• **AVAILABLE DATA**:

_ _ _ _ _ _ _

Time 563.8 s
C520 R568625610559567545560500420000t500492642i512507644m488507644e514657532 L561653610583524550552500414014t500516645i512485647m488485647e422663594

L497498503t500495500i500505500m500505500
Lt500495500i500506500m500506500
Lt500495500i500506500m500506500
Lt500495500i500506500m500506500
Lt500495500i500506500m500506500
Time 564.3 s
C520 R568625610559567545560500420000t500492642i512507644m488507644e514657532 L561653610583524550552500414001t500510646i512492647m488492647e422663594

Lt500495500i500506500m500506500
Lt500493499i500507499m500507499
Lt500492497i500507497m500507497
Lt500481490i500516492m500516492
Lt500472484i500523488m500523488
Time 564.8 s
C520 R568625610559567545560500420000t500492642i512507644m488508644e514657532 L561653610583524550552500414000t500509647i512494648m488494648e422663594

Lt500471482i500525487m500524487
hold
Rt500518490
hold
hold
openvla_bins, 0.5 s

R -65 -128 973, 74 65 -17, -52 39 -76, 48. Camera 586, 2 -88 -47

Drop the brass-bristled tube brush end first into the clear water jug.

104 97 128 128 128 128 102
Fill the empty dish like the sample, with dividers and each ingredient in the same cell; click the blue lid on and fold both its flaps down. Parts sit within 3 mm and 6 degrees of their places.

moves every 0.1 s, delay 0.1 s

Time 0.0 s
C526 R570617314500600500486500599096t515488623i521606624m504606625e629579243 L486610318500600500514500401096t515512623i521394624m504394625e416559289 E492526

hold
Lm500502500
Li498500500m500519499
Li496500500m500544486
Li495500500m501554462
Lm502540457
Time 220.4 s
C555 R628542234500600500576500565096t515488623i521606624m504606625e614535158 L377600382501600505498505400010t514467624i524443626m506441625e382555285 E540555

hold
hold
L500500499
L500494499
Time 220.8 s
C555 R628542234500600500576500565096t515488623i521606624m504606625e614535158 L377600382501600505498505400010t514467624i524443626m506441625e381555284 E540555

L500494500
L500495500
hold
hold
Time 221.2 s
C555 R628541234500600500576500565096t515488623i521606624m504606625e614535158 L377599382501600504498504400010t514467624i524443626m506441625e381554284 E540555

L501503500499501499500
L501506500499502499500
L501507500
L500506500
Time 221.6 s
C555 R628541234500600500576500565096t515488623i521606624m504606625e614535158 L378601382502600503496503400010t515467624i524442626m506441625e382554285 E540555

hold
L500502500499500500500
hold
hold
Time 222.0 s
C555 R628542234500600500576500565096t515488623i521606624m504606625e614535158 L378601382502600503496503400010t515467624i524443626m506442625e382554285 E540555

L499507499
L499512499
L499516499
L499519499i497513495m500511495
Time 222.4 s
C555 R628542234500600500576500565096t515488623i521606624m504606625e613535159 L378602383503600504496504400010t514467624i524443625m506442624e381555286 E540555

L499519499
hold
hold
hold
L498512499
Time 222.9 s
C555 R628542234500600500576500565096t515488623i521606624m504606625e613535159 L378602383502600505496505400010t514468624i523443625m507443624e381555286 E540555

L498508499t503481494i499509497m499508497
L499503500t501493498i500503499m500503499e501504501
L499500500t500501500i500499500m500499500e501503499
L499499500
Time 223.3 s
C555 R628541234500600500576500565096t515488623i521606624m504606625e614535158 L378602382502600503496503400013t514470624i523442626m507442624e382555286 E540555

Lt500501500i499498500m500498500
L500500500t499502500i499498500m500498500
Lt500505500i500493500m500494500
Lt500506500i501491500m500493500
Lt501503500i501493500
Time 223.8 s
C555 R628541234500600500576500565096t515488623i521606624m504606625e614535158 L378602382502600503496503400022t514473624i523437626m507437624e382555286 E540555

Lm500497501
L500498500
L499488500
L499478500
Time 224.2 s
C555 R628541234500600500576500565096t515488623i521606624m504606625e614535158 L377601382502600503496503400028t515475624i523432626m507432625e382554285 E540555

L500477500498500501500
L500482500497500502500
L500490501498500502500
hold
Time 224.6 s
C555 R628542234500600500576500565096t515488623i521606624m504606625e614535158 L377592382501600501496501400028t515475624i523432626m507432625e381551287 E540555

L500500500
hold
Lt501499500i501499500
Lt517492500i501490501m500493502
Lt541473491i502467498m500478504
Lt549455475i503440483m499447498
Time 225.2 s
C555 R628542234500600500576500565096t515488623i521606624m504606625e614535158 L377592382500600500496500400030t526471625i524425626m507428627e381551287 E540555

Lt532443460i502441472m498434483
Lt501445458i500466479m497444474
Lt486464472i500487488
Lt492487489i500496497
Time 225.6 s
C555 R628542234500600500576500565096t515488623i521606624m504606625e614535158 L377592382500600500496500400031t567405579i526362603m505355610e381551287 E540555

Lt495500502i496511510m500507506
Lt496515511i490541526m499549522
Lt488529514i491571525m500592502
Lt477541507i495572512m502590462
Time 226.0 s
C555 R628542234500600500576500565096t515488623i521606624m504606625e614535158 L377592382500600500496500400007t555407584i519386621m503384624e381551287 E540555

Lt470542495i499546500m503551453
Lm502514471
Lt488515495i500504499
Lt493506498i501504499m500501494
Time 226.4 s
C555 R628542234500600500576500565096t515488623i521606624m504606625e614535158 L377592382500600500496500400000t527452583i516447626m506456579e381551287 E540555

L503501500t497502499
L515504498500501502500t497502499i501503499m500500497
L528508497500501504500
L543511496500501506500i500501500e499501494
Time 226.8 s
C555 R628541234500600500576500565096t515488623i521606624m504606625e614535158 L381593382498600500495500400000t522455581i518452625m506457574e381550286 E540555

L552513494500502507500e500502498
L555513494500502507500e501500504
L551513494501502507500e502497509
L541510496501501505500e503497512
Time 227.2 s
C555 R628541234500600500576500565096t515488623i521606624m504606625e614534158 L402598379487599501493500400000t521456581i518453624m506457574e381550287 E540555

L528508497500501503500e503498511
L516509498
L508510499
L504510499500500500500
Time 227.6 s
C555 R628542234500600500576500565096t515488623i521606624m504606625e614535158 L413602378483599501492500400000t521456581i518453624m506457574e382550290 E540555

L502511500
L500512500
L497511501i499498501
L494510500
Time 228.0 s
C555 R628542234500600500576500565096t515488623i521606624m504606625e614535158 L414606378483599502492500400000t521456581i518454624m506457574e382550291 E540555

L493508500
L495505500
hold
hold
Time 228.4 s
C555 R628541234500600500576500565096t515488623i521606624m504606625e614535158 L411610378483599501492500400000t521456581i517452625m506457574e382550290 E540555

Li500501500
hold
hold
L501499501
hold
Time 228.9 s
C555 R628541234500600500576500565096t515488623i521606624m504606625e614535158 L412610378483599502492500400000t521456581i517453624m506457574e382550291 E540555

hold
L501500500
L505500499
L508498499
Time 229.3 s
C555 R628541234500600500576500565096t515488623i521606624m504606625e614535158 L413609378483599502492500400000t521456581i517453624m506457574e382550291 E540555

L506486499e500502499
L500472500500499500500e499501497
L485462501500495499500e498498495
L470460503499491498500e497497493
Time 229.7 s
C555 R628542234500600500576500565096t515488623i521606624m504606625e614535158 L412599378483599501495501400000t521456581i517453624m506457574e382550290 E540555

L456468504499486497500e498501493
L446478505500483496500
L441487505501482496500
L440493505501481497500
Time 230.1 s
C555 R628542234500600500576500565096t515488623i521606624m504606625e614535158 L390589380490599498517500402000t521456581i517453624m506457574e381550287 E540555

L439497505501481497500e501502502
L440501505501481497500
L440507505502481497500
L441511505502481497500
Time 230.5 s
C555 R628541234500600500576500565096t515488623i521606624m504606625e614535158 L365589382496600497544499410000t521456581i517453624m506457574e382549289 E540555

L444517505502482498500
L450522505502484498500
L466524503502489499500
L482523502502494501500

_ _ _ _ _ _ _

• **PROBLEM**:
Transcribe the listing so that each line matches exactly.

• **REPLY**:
Time 563.8 s
C520 R568625610559567545560500420000t500492642i512507644m488507644e514657532 L561653610583524550552500414014t500516645i512485647m488485647e422663594

L497498503t500495500i500505500m500505500
Lt500495500i500506500m500506500
Lt500495500i500506500m500506500
Lt500495500i500506500m500506500
Lt500495500i500506500m500506500
Time 564.3 s
C520 R568625610559567545560500420000t500492642i512507644m488507644e514657532 L561653610583524550552500414001t500510646i512492647m488492647e422663594

Lt500495500i500506500m500506500
Lt500493499i500507499m500507499
Lt500492497i500507497m500507497
Lt500481490i500516492m500516492
Lt500472484i500523488m500523488
Time 564.8 s
C520 R568625610559567545560500420000t500492642i512507644m488508644e514657532 L561653610583524550552500414000t500509647i512494648m488494648e422663594

Lt500471482i500525487m500524487
hold
Rt500518490
hold
hold
openvla_bins, 0.5 s

R -65 -128 973, 74 65 -17, -52 39 -76, 48. Camera 586, 2 -88 -47

Drop the brass-bristled tube brush end first into the clear water jug.

104 97 128 128 128 128 102
Fill the empty dish like the sample, with dividers and each ingredient in the same cell; click the blue lid on and fold both its flaps down. Parts sit within 3 mm and 6 degrees of their places.

moves every 0.1 s, delay 0.1 s

Time 0.0 s
C526 R570617314500600500486500599096t515488623i521606624m504606625e629579243 L486610318500600500514500401096t515512623i521394624m504394625e416559289 E492526

hold
Lm500502500
Li498500500m500519499
Li496500500m500544486
Li495500500m501554462
Lm502540457
Time 220.4 s
C555 R628542234500600500576500565096t515488623i521606624m504606625e614535158 L377600382501600505498505400010t514467624i524443626m506441625e382555285 E540555

hold
hold
L500500499
L500494499
Time 220.8 s
C555 R628542234500600500576500565096t515488623i521606624m504606625e614535158 L377600382501600505498505400010t514467624i524443626m506441625e381555284 E540555

L500494500
L500495500
hold
hold
Time 221.2 s
C555 R628541234500600500576500565096t515488623i521606624m504606625e614535158 L377599382501600504498504400010t514467624i524443626m506441625e381554284 E540555

L501503500499501499500
L501506500499502499500
L501507500
L500506500
Time 221.6 s
C555 R628541234500600500576500565096t515488623i521606624m504606625e614535158 L378601382502600503496503400010t515467624i524442626m506441625e382554285 E540555

hold
L500502500499500500500
hold
hold
Time 222.0 s
C555 R628542234500600500576500565096t515488623i521606624m504606625e614535158 L378601382502600503496503400010t515467624i524443626m506442625e382554285 E540555

L499507499
L499512499
L499516499
L499519499i497513495m500511495
Time 222.4 s
C555 R628542234500600500576500565096t515488623i521606624m504606625e613535159 L378602383503600504496504400010t514467624i524443625m506442624e381555286 E540555

L499519499
hold
hold
hold
L498512499
Time 222.9 s
C555 R628542234500600500576500565096t515488623i521606624m504606625e613535159 L378602383502600505496505400010t514468624i523443625m507443624e381555286 E540555

L498508499t503481494i499509497m499508497
L499503500t501493498i500503499m500503499e501504501
L499500500t500501500i500499500m500499500e501503499
L499499500
Time 223.3 s
C555 R628541234500600500576500565096t515488623i521606624m504606625e614535158 L378602382502600503496503400013t514470624i523442626m507442624e382555286 E540555

Lt500501500i499498500m500498500
L500500500t499502500i499498500m500498500
Lt500505500i500493500m500494500
Lt500506500i501491500m500493500
Lt501503500i501493500
Time 223.8 s
C555 R628541234500600500576500565096t515488623i521606624m504606625e614535158 L378602382502600503496503400022t514473624i523437626m507437624e382555286 E540555

Lm500497501
L500498500
L499488500
L499478500
Time 224.2 s
C555 R628541234500600500576500565096t515488623i521606624m504606625e614535158 L377601382502600503496503400028t515475624i523432626m507432625e382554285 E540555

L500477500498500501500
L500482500497500502500
L500490501498500502500
hold
Time 224.6 s
C555 R628542234500600500576500565096t515488623i521606624m504606625e614535158 L377592382501600501496501400028t515475624i523432626m507432625e381551287 E540555

L500500500
hold
Lt501499500i501499500
Lt517492500i501490501m500493502
Lt541473491i502467498m500478504
Lt549455475i503440483m499447498
Time 225.2 s
C555 R628542234500600500576500565096t515488623i521606624m504606625e614535158 L377592382500600500496500400030t526471625i524425626m507428627e381551287 E540555

Lt532443460i502441472m498434483
Lt501445458i500466479m497444474
Lt486464472i500487488
Lt492487489i500496497
Time 225.6 s
C555 R628542234500600500576500565096t515488623i521606624m504606625e614535158 L377592382500600500496500400031t567405579i526362603m505355610e381551287 E540555

Lt495500502i496511510m500507506
Lt496515511i490541526m499549522
Lt488529514i491571525m500592502
Lt477541507i495572512m502590462
Time 226.0 s
C555 R628542234500600500576500565096t515488623i521606624m504606625e614535158 L377592382500600500496500400007t555407584i519386621m503384624e381551287 E540555

Lt470542495i499546500m503551453
Lm502514471
Lt488515495i500504499
Lt493506498i501504499m500501494
Time 226.4 s
C555 R628542234500600500576500565096t515488623i521606624m504606625e614535158 L377592382500600500496500400000t527452583i516447626m506456579e381551287 E540555

L503501500t497502499
L515504498500501502500t497502499i501503499m500500497
L528508497500501504500
L543511496500501506500i500501500e499501494
Time 226.8 s
C555 R628541234500600500576500565096t515488623i521606624m504606625e614535158 L381593382498600500495500400000t522455581i518452625m506457574e381550286 E540555

L552513494500502507500e500502498
L555513494500502507500e501500504
L551513494501502507500e502497509
L541510496501501505500e503497512
Time 227.2 s
C555 R628541234500600500576500565096t515488623i521606624m504606625e614534158 L402598379487599501493500400000t521456581i518453624m506457574e381550287 E540555

L528508497500501503500e503498511
L516509498
L508510499
L504510499500500500500
Time 227.6 s
C555 R628542234500600500576500565096t515488623i521606624m504606625e614535158 L413602378483599501492500400000t521456581i518453624m506457574e382550290 E540555

L502511500
L500512500
L497511501i499498501
L494510500
Time 228.0 s
C555 R628542234500600500576500565096t515488623i521606624m504606625e614535158 L414606378483599502492500400000t521456581i518454624m506457574e382550291 E540555

L493508500
L495505500
hold
hold
Time 228.4 s
C555 R628541234500600500576500565096t515488623i521606624m504606625e614535158 L411610378483599501492500400000t521456581i517452625m506457574e382550290 E540555

Li500501500
hold
hold
L501499501
hold
Time 228.9 s
C555 R628541234500600500576500565096t515488623i521606624m504606625e614535158 L412610378483599502492500400000t521456581i517453624m506457574e382550291 E540555

hold
L501500500
L505500499
L508498499
Time 229.3 s
C555 R628541234500600500576500565096t515488623i521606624m504606625e614535158 L413609378483599502492500400000t521456581i517453624m506457574e382550291 E540555

L506486499e500502499
L500472500500499500500e499501497
L485462501500495499500e498498495
L470460503499491498500e497497493
Time 229.7 s
C555 R628542234500600500576500565096t515488623i521606624m504606625e614535158 L412599378483599501495501400000t521456581i517453624m506457574e382550290 E540555

L456468504499486497500e498501493
L446478505500483496500
L441487505501482496500
L440493505501481497500
Time 230.1 s
C555 R628542234500600500576500565096t515488623i521606624m504606625e614535158 L390589380490599498517500402000t521456581i517453624m506457574e381550287 E540555

L439497505501481497500e501502502
L440501505501481497500
L440507505502481497500
L441511505502481497500
Time 230.5 s
C555 R628541234500600500576500565096t515488623i521606624m504606625e614535158 L365589382496600497544499410000t521456581i517453624m506457574e382549289 E540555

L444517505502482498500
L450522505502484498500
L466524503502489499500
L482523502502494501500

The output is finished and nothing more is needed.